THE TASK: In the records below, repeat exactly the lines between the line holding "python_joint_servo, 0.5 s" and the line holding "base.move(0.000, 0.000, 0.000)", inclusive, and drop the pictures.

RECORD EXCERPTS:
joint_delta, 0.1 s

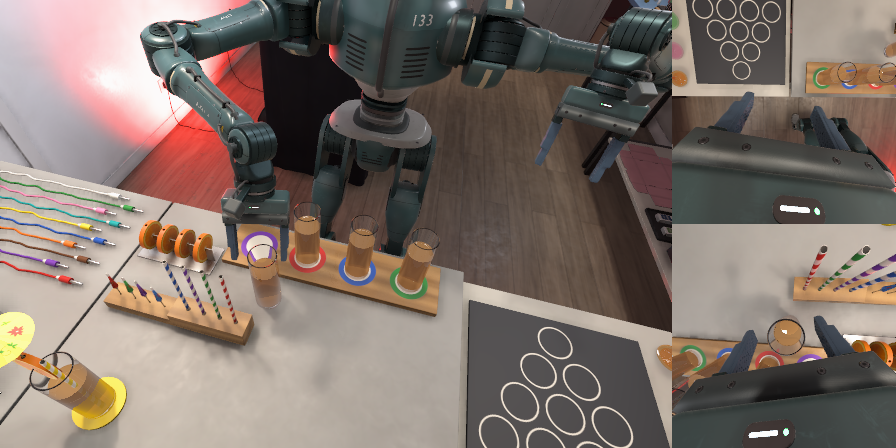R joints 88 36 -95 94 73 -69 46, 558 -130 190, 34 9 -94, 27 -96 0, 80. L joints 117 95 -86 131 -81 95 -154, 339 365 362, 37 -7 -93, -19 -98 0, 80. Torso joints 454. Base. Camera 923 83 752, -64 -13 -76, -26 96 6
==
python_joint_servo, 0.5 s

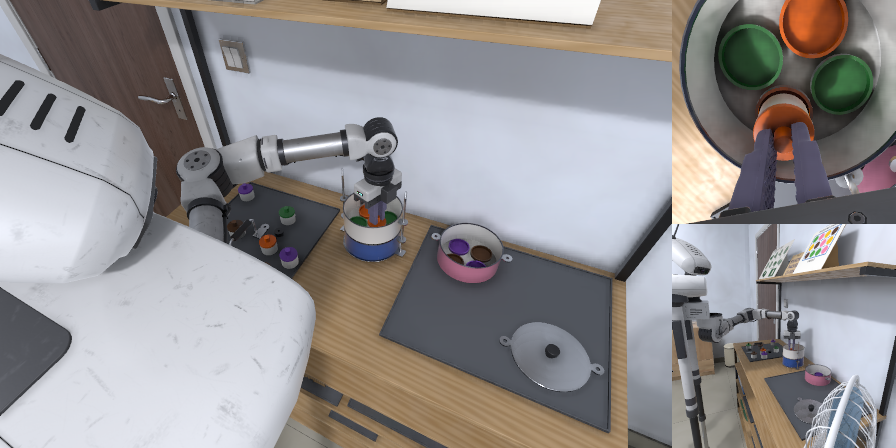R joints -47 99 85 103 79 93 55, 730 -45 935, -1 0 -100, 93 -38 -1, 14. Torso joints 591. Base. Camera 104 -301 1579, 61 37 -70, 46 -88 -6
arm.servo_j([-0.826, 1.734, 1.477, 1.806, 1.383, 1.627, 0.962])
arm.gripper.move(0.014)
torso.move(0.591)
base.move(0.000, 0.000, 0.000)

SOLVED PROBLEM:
python_joint_servo, 0.5 s

R joints -47 99 85 103 79 93 55, 730 -45 935, -1 0 -100, 93 -38 -1, 14. Torso joints 591. Base. Camera 104 -301 1579, 61 37 -70, 46 -88 -6
arm.servo_j([-0.826, 1.734, 1.477, 1.806, 1.383, 1.627, 0.962])
arm.gripper.move(0.014)
torso.move(0.591)
base.move(0.000, 0.000, 0.000)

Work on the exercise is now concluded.